何も言わずに白野が傘の中へ入って来た。そして二人並んで歩き始める。
「わたし、最初はね」
突然、白野が話を切り出した。
「親が迎えに来てくれないかなって思って待ってたの。でも、今のわたしの親は、わたしのことなんてどうでもよかったみたい。新しい傘も買ってくれないし。でもそんな時に、黒井君が現れてわたしを傘の中に入れてくれた。それだけでわたし、救われたの」
初めて白野に声をかけたあの日、下駄箱で一人立ち尽くしていた白野の姿を思い出す。彼女は親の迎えを期待していたのだ。だが、来なかった。
「ありがとう、黒井君」
白野は僕を見て微笑んだ。また心臓が大きく跳ねる。顔が熱くなる。僕はいい加減この感情の正体を知りたくて仕方がない。
唐突に、授業参観の日の帰りを思い出した。あの時、白野と歩いていると周りの生徒から『付き合っているのか』と言われたのを覚えている。
付き合う男女は互いに恋をしている。
恋。もしかしたら、僕は白野のことが・・・。
顔が茹で上がるほど熱くなる。
「黒井君・・・?」
白野が首を傾げる。僕は上手く彼女を直視できずに目を逸らして、
「な、何でもないよ」
と、明らかに何かありげな返事を返したのだった。
深呼吸。僕は自分の心を落ち着かせて、もう一度白野の顔を見る。
「僕の方からも言わせて」
僕は二人の女子生徒に金をせびられていた白野の姿を思い返す。あの時、彼女にどうして優しくするのかと尋ねられた。
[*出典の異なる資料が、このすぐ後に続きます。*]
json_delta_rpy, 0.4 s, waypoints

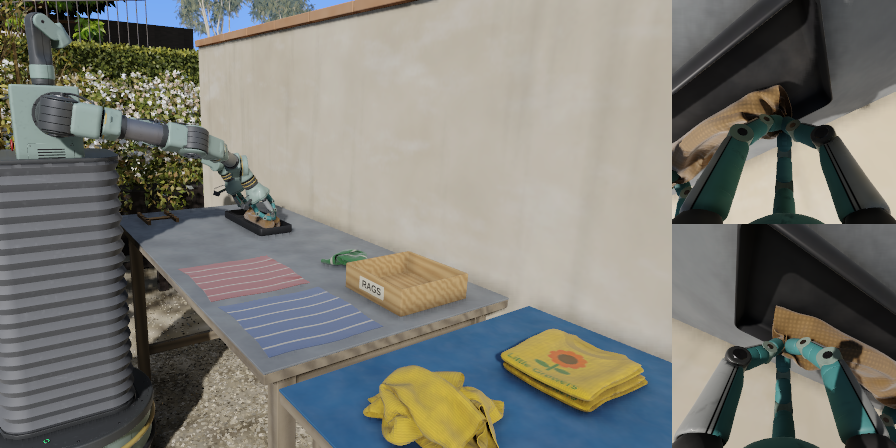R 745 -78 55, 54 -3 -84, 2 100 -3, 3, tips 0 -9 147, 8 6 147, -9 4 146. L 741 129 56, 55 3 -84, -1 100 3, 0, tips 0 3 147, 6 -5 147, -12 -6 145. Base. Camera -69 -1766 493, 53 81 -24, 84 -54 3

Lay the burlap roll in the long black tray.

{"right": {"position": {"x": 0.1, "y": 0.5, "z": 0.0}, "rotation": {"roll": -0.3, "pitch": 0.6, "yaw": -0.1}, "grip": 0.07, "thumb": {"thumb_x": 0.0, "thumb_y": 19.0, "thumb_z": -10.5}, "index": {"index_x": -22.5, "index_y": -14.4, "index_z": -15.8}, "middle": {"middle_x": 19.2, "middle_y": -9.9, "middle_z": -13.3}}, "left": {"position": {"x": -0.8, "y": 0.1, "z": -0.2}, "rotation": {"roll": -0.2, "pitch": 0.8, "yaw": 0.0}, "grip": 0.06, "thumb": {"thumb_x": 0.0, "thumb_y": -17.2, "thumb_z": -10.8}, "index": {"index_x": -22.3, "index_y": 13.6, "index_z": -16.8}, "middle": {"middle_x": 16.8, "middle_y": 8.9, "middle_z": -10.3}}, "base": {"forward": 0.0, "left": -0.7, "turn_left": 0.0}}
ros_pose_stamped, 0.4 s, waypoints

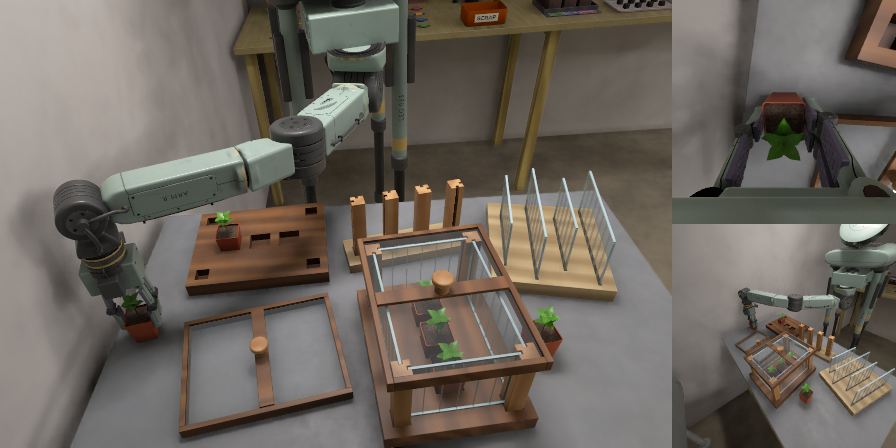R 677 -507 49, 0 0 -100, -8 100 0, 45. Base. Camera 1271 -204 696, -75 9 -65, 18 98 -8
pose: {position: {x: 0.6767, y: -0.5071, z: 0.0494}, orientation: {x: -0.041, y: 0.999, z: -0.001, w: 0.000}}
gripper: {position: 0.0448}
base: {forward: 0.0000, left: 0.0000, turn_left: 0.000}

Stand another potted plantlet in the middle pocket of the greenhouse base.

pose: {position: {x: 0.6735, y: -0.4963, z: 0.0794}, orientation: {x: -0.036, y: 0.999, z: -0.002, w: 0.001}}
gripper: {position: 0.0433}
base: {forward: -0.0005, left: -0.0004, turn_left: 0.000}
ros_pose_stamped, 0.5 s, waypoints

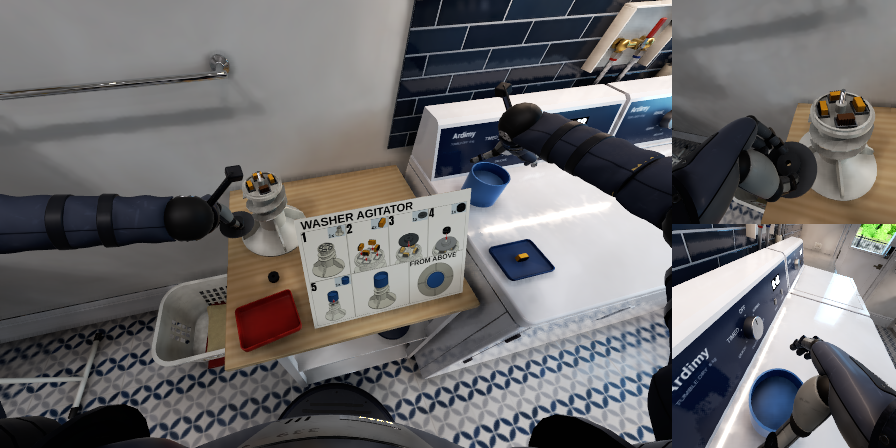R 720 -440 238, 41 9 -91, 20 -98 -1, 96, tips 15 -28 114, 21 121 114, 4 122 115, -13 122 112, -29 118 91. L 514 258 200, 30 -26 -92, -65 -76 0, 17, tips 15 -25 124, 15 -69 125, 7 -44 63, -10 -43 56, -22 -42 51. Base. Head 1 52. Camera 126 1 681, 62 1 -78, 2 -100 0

「前に、僕が白野さんにどうして優しくするのか聞いたよね」
「うん」
「僕、その・・・白野さんと仲良くなりたかったんだ」
すると白野は微笑んだ。どこかその笑みは悪戯に映って見える。
「知ってた」
「え」
「黒井君がお金を狙ってわたしに接するような悪い人じゃないことぐらい、もう分かり切ってる」
前からずっと僕の体を襲った謎の熱、感情。それはきっと、恋だ。
だからこそ僕は白野に『仲良くなりたい』と話した。本当は彼女のことが『好き』だからだが、それを正直に話すわけにはいかない。
僕は前を見る。すでにあの横断歩道が迫っていた。
「ばいばい、黒井君」
「ばいばい、白野さん」
二人は挨拶を交わして帰り道に体を向ける。その時、雨に打たれながら、不意に白野が振り返った。
「わたしも・・・ううん、私も黒井君と仲良くなりたい」
僕は思わず言葉を失った。
それは嬉しさのせいでもあったが単純に、雨の中でも輝いて見える彼女のその眩しい笑みに、心が奪われたからだろう。
僕も少し間を置いて笑みを返す。
「ありがとう、白野さん」
「こちらこそありがとう、黒井君」
それだけ言って、白野は走り去った。
一人残された僕は傘の中を見上げる。
紺色の水玉模様の傘。入学したばかりの頃から変わらず使っているせいか、支えの部分の鉄が錆びている。
僕は前を向いた。信号が青になったので横断歩道を渡る。
いつもより足が軽くなった気がした。